Well, looking at the two last line of the row source explain plan I spotted this
374473 TABLE ACCESS BY INDEX ROWID MH_SELM_LN (cr=44411987 pr=2204 pw=0 time=622519272 us cost=5 size=97 card=1) 269483276 INDEX RANGE SCAN MH_SELM_LN (cr=30389896 pr=2204 pw=0 time=562432822 us cost=4 size=0 card=1)(object id 773933)
What is this INDEX RANGE SCAN MH_SELM_LN feeding it parent operation TABLE ACCESS BY INDEX ROWID MH_SELM_LN with 269 millions of rowids which are almost totally discarded letting only 374,473 records to survive. That is 269,108,803 of rowids thrown away between the index and table access!!! This is an enormous waste of time and energy which, if avoided, will certainly make the query run faster.

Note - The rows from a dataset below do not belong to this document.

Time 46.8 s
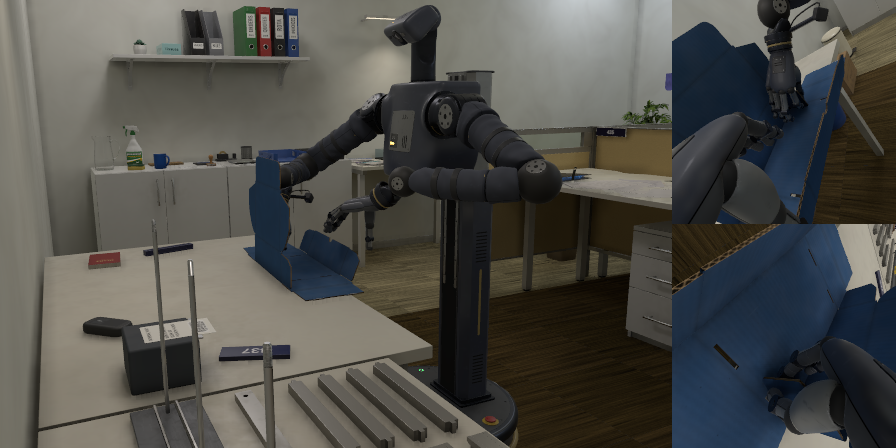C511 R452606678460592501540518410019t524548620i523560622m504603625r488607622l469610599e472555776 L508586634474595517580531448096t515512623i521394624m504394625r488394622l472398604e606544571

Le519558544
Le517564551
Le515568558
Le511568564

How, if confronted to this situation, would you explain this enormous waste of time between the index range scan and its table access?
Would you have pointed out, as I did, the same flaw in this explain plan?
I will go for:
v$sql_monitor or plan_line_id column in ASH
Run this SQL for some time then cancel it and pull the information from v$sql_plan_statistics
Use os_explain script which Tanel Poder wrote for identifying in which exec plan line time is spent from OS side.
About pointing the flaw here, I will go for reading raw 10046 trace file to account total tim value for db file sequential read (This is just approximation).
Comment by Yasser — June 8, 2012 @ 12:51 pm |
Yasser,
That is an excellent suggestion.
As per regards to Tanel Poder script, I am very often using snapper tool. And using it in such condition (long runing query) will also be a good idea. Insn’t it?
Best Regards
Comment by Houri Mohamed — June 8, 2012 @ 12:59 pm |
Obviously Tanle Poder’s snapper script is awesome. But i was referring to os_explain script as it will be useful to find the time consuming exec plan line for this never ending sql.
Just curious…what was the final solution provided for this sql ?
-Yasser
Comment by Yasser — June 11, 2012 @ 5:29 pm |
Hi Yasser,
That was a remote question with the disadvantage of not having all stuff in my hand to follow the issue from start to end. Anyway, I suggested, given the information I have been sent, to hint the query so that a FULL TABLE SCAN is used instead of scanning a millions of index rowids.
I was immediately told that the query was instantaneously executed when they hinted it as indicated. That’s all what I can say about this issue
Best regards
Comment by hourim — June 12, 2012 @ 6:32 am |